Antifaschisten nach Neonaziangriff aufs AZ kriminalisiert

Am 06.01.2014 wurde das Autonome Zentrum von einer Gruppe von Neonazis angegriffen. Unter ihnen sollen auch zahlreiche bekannte Neonazis, die dem Aachener Hooliganspektrum zuzuordnen sind., gewesen sein. Am besagten Abend ging die Polizei nicht, wie erwartet werden könnte, gegen die Angreifer_innen vor, sondern gegen die Angegriffenen. So wurde das AZ von ihnen abgeschirmt, mehrere Stunden lang jede_r, der nach dem Angriff nach Hause gehen wollte, kontrolliert. Doch diese Kriminalisierung von Betroffenen von Neonaziangriffen schien den Aachener Behörden nicht genug. Nun erhielten Menschen, die die Polizei meint, am Ort gesehen zu haben, Vorladungen mit dem Tatvorwurf Landfriedensbruch und versuchte schwerer Körperverletzung.

Dieser Umgang mit faschistischen Angriffen passt in ein Gesamtbild. So wird seit jeher antifaschistisches Engagement von Polizei und Staatsanwaltschaft geahndet, während Neonazis freie handhabe gewährt wird.
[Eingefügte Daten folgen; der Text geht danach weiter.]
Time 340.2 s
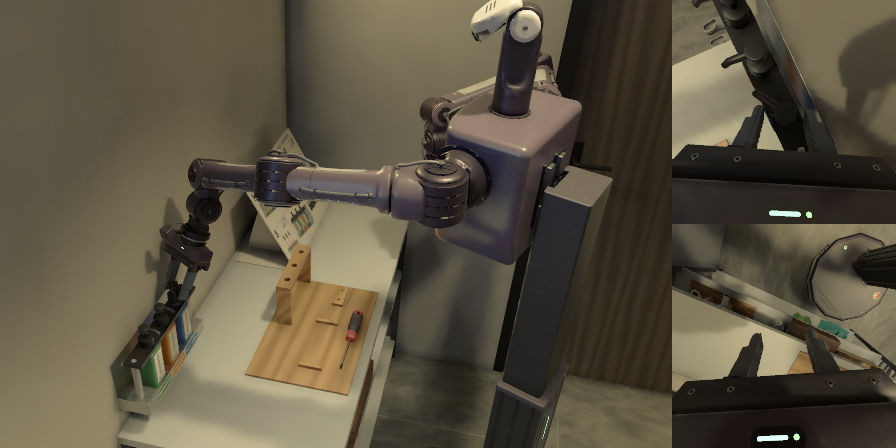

So griffen 2013 Neonazis eine antirassistische Demonstration an, die auf die Situation von Refugees und der Gruppe Lampedusa aufmerksam machen sollte, und solidarisierten sich mit der griechischen faschistischen Organisation “Goldene Morgenröte”. Mitglieder dieser sind für die Ermordung von Menschen verantwortlich. Nicht nur, dass die Polizei an dieser Stelle nicht eingriff, vielmehr erlaubten sie ihnen nach dem Angriff auch noch eine Spontandemonstration anzumelden.
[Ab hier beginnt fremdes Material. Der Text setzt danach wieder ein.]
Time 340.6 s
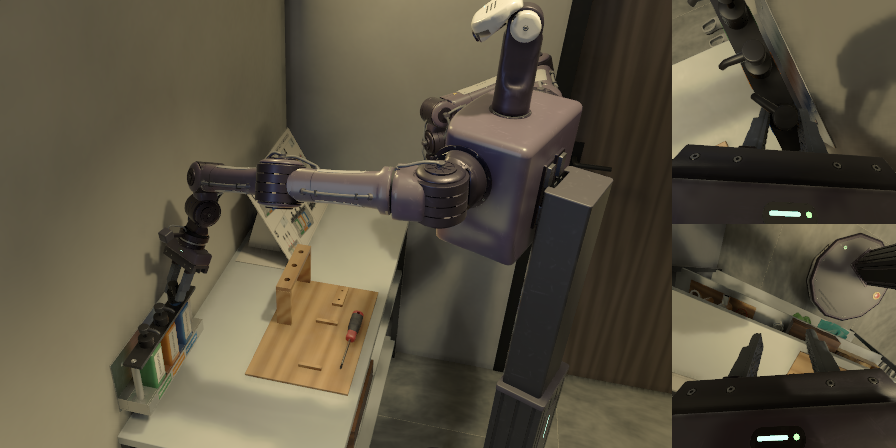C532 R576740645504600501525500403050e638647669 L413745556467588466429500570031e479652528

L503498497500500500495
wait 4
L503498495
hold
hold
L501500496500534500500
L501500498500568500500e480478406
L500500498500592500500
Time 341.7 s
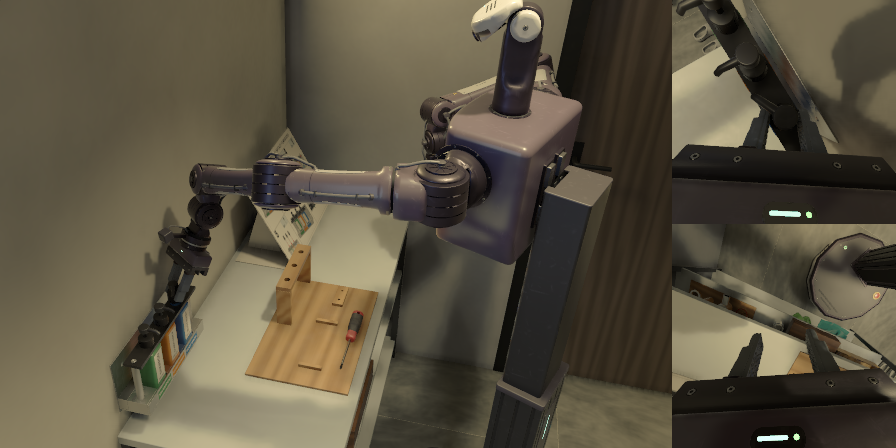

An der selben Stelle wurde 2008 ebenfalls eine antifaschistische Demonstration angegriffen.
Auch war das AZ in den vergangenen Jahren immer wieder Ziel von Angriffen und Anschlägen. So wurde Buttersäure ins AZ gekippt, eine Bombenattrappe davor deponiert, Menschen, die aus dem AZ kamen abgefangen etc…
Während Neonazis und rassistischer Hetze Raum gegeben wird, wird antifaschistisches Handeln kriminalisiert.
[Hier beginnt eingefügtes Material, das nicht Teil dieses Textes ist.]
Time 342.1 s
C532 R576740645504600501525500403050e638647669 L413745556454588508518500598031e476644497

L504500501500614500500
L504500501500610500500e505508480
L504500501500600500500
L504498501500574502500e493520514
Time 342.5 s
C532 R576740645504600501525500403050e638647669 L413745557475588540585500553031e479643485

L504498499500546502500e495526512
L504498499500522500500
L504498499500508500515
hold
So versucht die Aachener Staatsanwaltschaft, wegen einer friedlichen Gleisblockade gegen den jährlichen Aufmarsch der mittlerweile verbotenen Kameradschaft Aachener Land in Stolberg im April 2012, zahlreiche Antifaschist_innen vor Gericht zu bringen. Bereits im ersten Prozess stellten sich die Anklagepunkte als nicht haltbar heraus. Der Prozess musste darum eingestellt werden.

Die polizeiliche Vorladung des Antifaschisten nach dem Neonaziangriff im Januar reiht sich folglich in eine Aachener Tradition ein. Wir finden das nicht hinnehmbar. Wir fordern eine sofortige Einstellung des Verfahrens!

Solltet auch ihr betroffen sein von Repressionen und Kriminalisierung betroffen sein, meldet euch beim Ermittlungsausschuss Aachen (ea-aachen[ät]nadir.org). Ihr solltet auch nicht die Vorladung bei der Polizei wahrnehmen. Dazu seid ihr nämlich rechtlich nicht verpflichtet. Mit diesem Vorgehen schützt ihr nicht nur euch, sondern auch weitere Antifaschist_innen am besten.